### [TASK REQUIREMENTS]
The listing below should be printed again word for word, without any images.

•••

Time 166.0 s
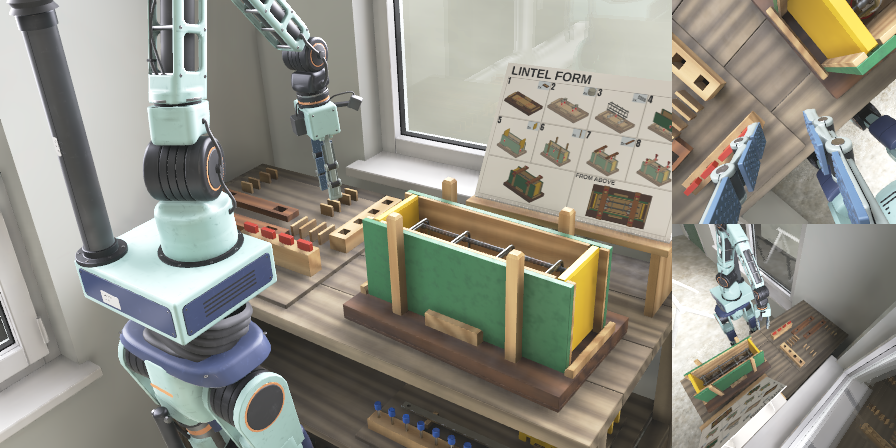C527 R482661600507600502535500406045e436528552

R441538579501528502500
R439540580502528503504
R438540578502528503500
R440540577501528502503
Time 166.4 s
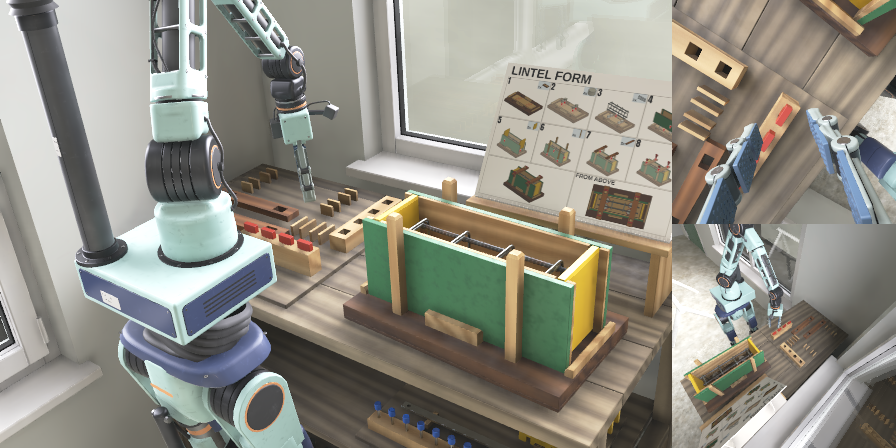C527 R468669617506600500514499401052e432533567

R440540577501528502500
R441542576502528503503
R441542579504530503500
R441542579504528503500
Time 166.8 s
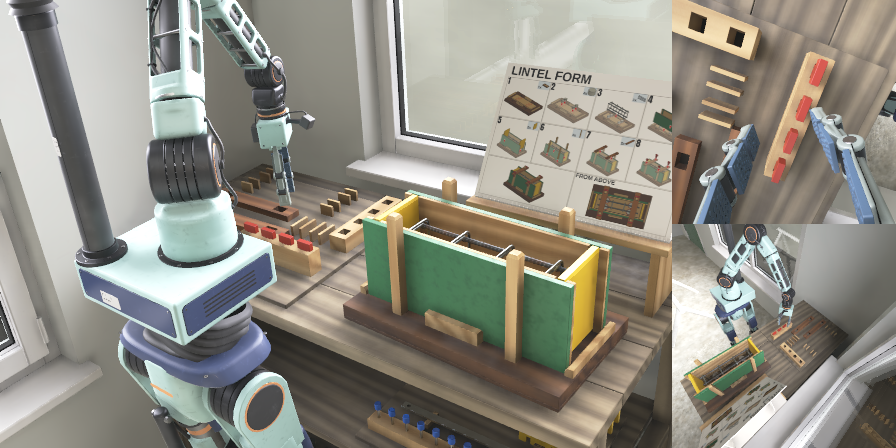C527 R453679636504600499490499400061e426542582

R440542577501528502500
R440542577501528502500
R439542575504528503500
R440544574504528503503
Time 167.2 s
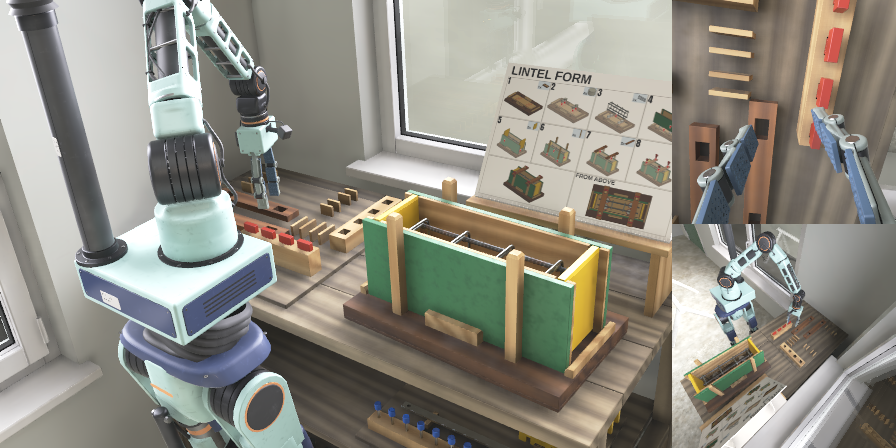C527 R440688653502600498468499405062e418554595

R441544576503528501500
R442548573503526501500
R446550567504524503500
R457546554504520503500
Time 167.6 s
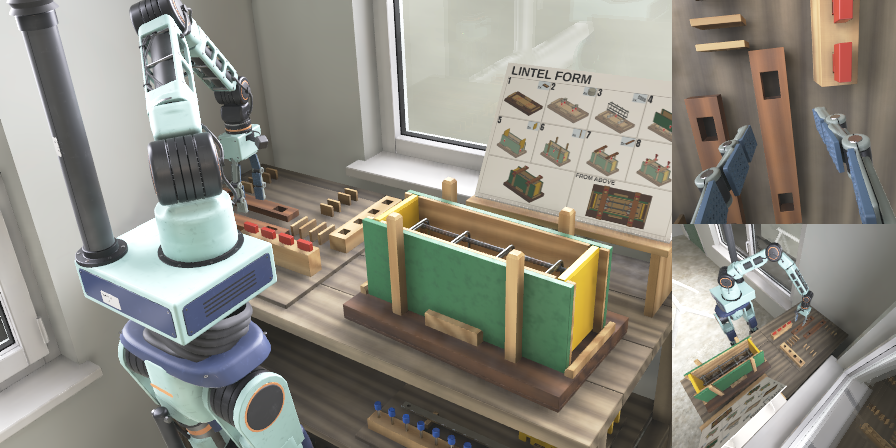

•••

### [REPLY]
Time 166.0 s
C527 R482661600507600502535500406045e436528552

R441538579501528502500
R439540580502528503504
R438540578502528503500
R440540577501528502503
Time 166.4 s
C527 R468669617506600500514499401052e432533567

R440540577501528502500
R441542576502528503503
R441542579504530503500
R441542579504528503500
Time 166.8 s
C527 R453679636504600499490499400061e426542582

R440542577501528502500
R440542577501528502500
R439542575504528503500
R440544574504528503503
Time 167.2 s
C527 R440688653502600498468499405062e418554595

R441544576503528501500
R442548573503526501500
R446550567504524503500
R457546554504520503500
Time 167.6 s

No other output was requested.